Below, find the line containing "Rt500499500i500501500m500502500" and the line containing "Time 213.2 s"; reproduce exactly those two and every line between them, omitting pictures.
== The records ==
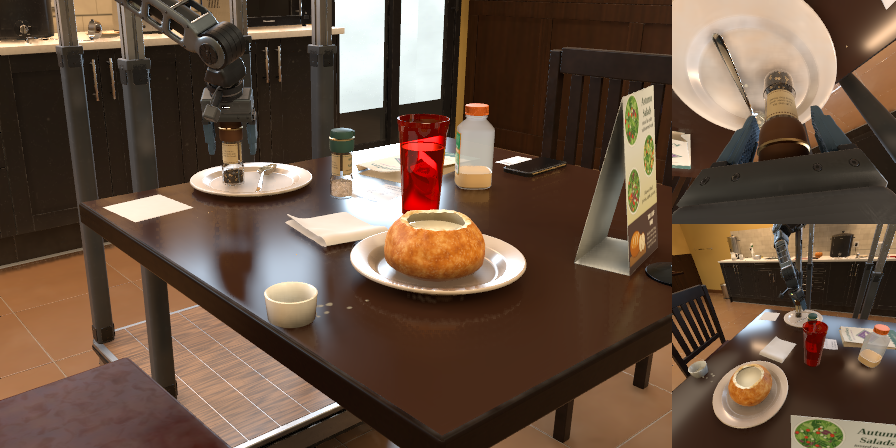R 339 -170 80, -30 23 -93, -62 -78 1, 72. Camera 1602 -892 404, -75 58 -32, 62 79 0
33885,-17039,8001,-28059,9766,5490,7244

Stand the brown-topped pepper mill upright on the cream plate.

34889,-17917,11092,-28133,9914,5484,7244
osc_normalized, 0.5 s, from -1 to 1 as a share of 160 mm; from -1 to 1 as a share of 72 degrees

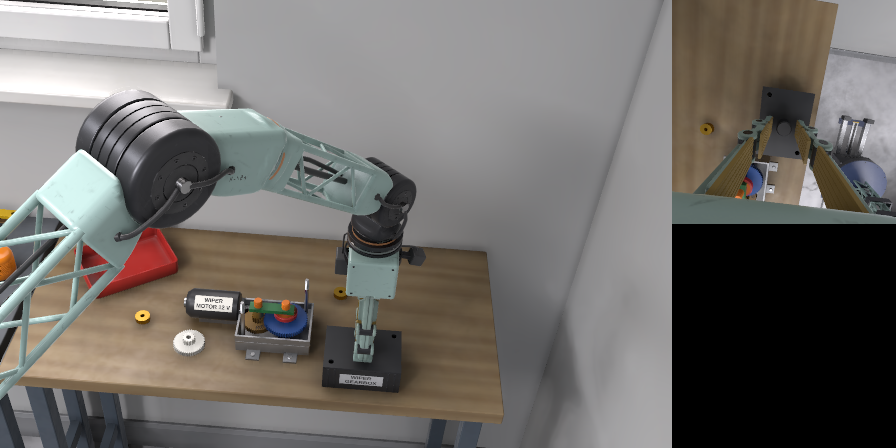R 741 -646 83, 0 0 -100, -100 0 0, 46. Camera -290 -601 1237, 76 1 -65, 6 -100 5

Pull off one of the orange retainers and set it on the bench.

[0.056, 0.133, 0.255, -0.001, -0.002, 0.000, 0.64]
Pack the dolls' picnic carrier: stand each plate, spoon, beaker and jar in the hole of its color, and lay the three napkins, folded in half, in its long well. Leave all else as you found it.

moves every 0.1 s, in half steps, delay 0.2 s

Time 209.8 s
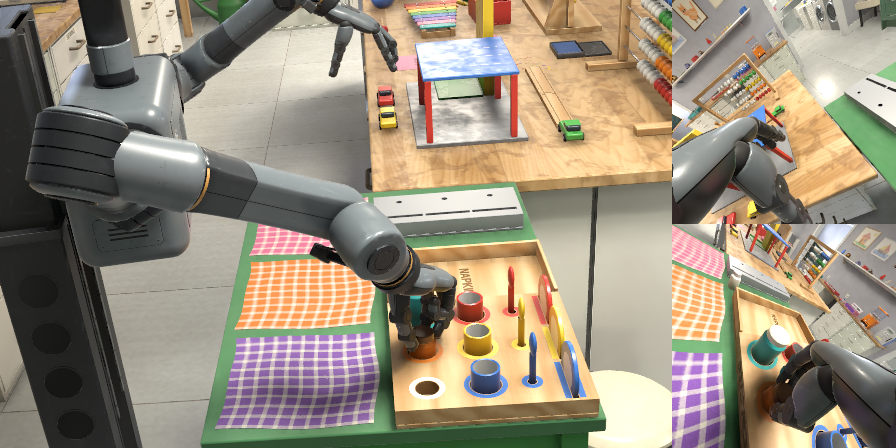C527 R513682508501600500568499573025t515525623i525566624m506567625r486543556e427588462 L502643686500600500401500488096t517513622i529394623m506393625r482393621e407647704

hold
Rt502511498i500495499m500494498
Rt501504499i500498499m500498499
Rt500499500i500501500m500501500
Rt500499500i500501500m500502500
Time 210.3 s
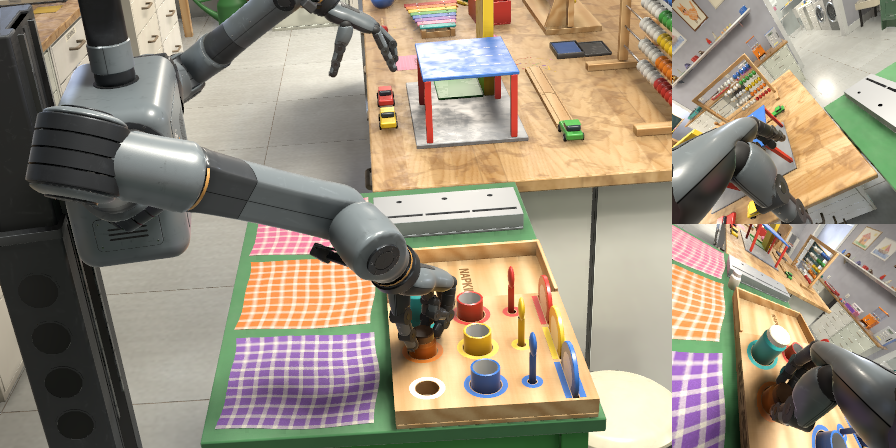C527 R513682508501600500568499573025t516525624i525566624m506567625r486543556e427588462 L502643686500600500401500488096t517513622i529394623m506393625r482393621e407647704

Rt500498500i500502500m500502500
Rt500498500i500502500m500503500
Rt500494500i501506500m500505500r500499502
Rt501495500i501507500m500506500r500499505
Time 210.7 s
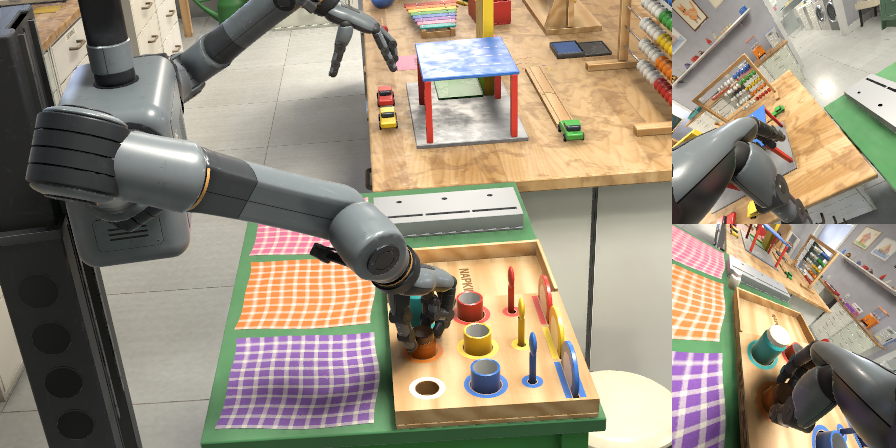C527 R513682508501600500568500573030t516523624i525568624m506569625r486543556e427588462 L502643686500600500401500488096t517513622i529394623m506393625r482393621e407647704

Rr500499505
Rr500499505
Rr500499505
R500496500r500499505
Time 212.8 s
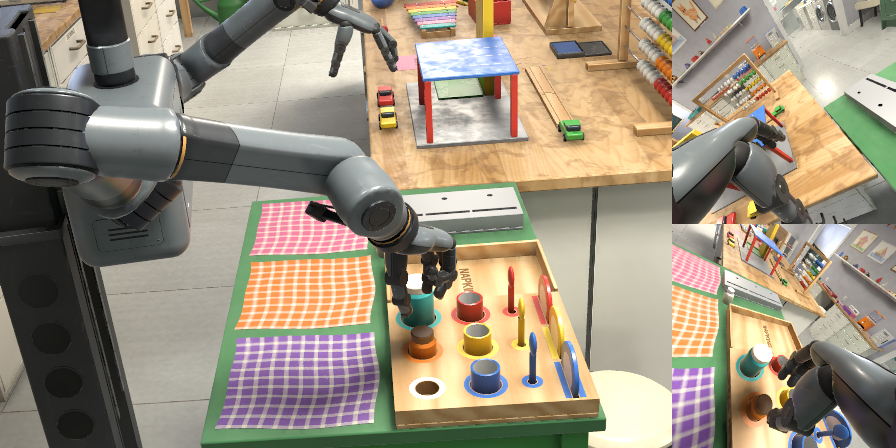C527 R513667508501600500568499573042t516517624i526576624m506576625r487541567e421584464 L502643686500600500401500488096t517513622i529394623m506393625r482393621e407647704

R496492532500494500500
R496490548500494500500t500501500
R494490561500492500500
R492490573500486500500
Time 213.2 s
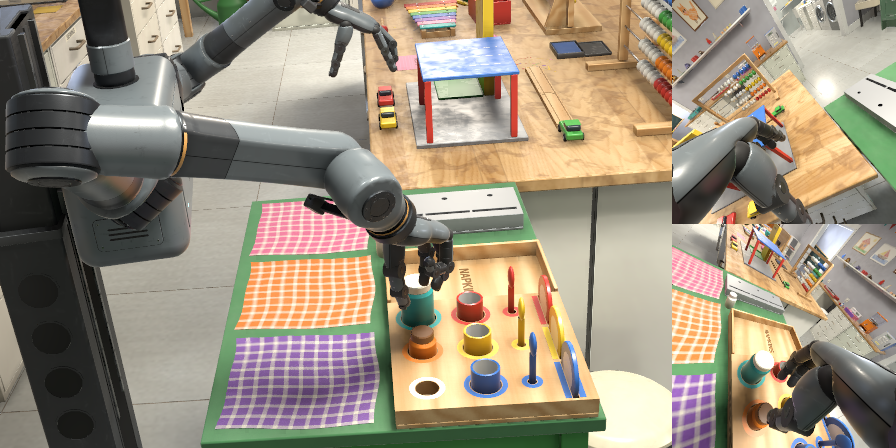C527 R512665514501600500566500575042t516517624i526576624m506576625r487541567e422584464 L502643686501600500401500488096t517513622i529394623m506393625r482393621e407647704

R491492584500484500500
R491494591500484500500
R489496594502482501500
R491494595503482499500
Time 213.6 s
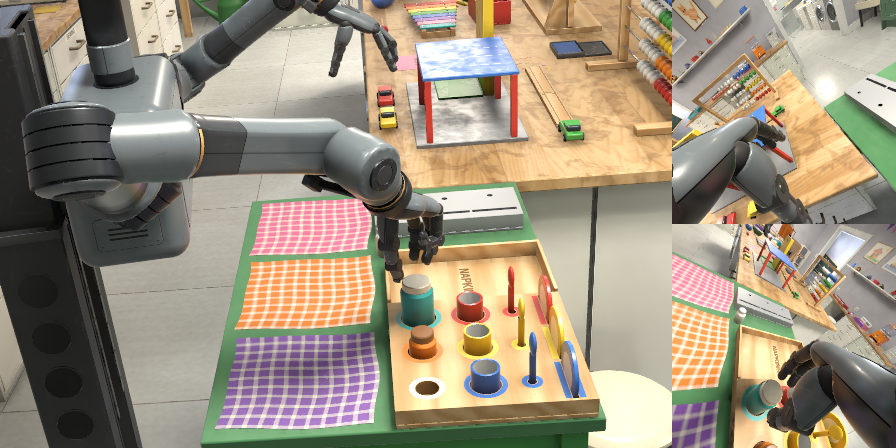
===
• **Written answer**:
Rt500499500i500501500m500502500
Time 210.3 s
C527 R513682508501600500568499573025t516525624i525566624m506567625r486543556e427588462 L502643686500600500401500488096t517513622i529394623m506393625r482393621e407647704

Rt500498500i500502500m500502500
Rt500498500i500502500m500503500
Rt500494500i501506500m500505500r500499502
Rt501495500i501507500m500506500r500499505
Time 210.7 s
C527 R513682508501600500568500573030t516523624i525568624m506569625r486543556e427588462 L502643686500600500401500488096t517513622i529394623m506393625r482393621e407647704

Rr500499505
Rr500499505
Rr500499505
R500496500r500499505
Time 212.8 s
C527 R513667508501600500568499573042t516517624i526576624m506576625r487541567e421584464 L502643686500600500401500488096t517513622i529394623m506393625r482393621e407647704

R496492532500494500500
R496490548500494500500t500501500
R494490561500492500500
R492490573500486500500
Time 213.2 s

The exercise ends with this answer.